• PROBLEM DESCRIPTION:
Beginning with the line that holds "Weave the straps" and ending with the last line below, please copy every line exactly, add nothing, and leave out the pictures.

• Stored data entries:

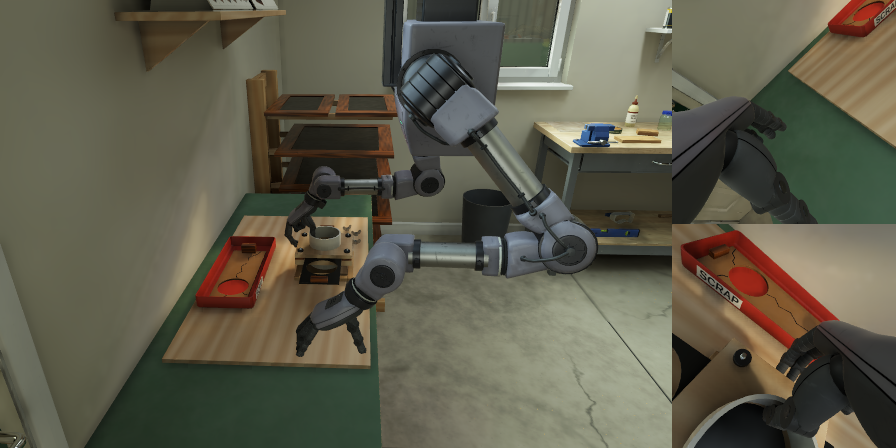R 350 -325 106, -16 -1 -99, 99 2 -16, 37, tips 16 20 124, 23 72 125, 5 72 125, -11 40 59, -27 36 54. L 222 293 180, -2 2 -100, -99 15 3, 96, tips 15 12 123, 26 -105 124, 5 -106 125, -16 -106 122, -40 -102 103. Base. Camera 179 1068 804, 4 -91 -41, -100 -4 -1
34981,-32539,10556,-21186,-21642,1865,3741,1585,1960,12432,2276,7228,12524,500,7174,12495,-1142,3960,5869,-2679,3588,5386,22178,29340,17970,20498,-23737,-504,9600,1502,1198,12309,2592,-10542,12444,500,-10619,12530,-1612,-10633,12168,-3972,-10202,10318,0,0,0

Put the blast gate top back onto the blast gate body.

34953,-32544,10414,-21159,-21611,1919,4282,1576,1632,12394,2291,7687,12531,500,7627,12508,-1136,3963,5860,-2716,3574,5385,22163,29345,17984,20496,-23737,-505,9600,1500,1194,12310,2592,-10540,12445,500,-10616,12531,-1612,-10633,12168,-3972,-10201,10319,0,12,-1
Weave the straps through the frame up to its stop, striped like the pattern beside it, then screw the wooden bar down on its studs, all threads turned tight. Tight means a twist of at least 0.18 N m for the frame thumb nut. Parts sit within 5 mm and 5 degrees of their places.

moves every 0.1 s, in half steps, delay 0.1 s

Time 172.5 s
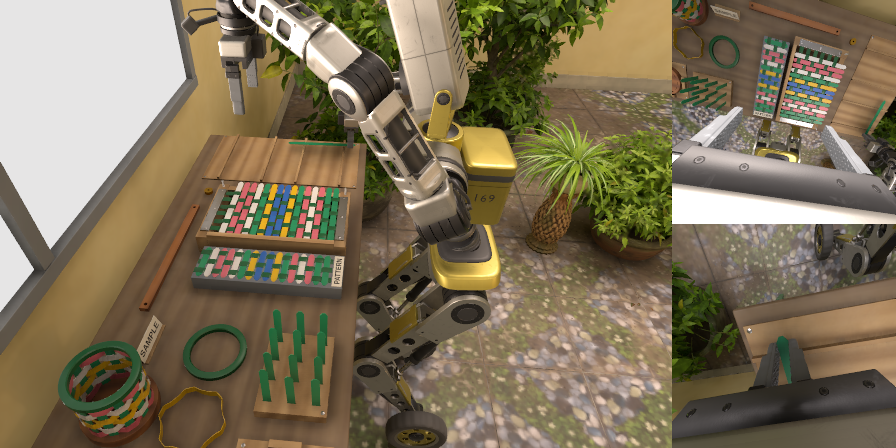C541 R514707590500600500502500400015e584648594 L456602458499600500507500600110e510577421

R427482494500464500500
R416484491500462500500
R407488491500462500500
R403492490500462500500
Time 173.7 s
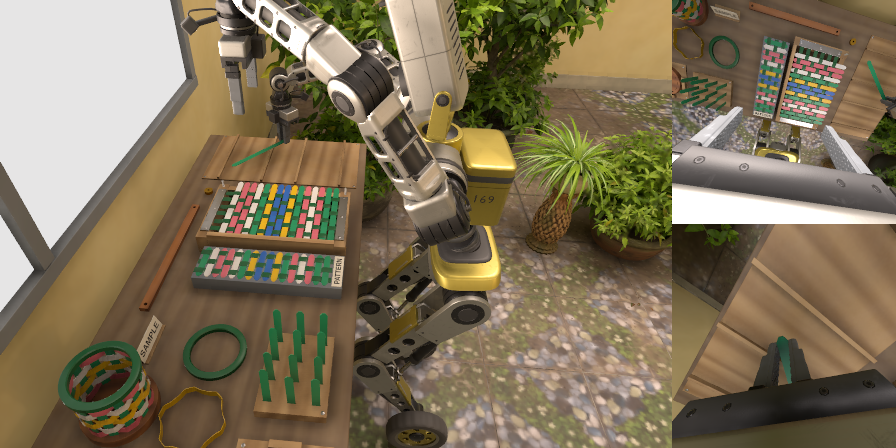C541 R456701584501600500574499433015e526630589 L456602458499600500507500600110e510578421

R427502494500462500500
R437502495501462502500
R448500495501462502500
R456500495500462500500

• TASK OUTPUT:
Weave the straps through the frame up to its stop, striped like the pattern beside it, then screw the wooden bar down on its studs, all threads turned tight. Tight means a twist of at least 0.18 N m for the frame thumb nut. Parts sit within 5 mm and 5 degrees of their places.

moves every 0.1 s, in half steps, delay 0.1 s

Time 172.5 s
C541 R514707590500600500502500400015e584648594 L456602458499600500507500600110e510577421

R427482494500464500500
R416484491500462500500
R407488491500462500500
R403492490500462500500
Time 173.7 s
C541 R456701584501600500574499433015e526630589 L456602458499600500507500600110e510578421

R427502494500462500500
R437502495501462502500
R448500495501462502500
R456500495500462500500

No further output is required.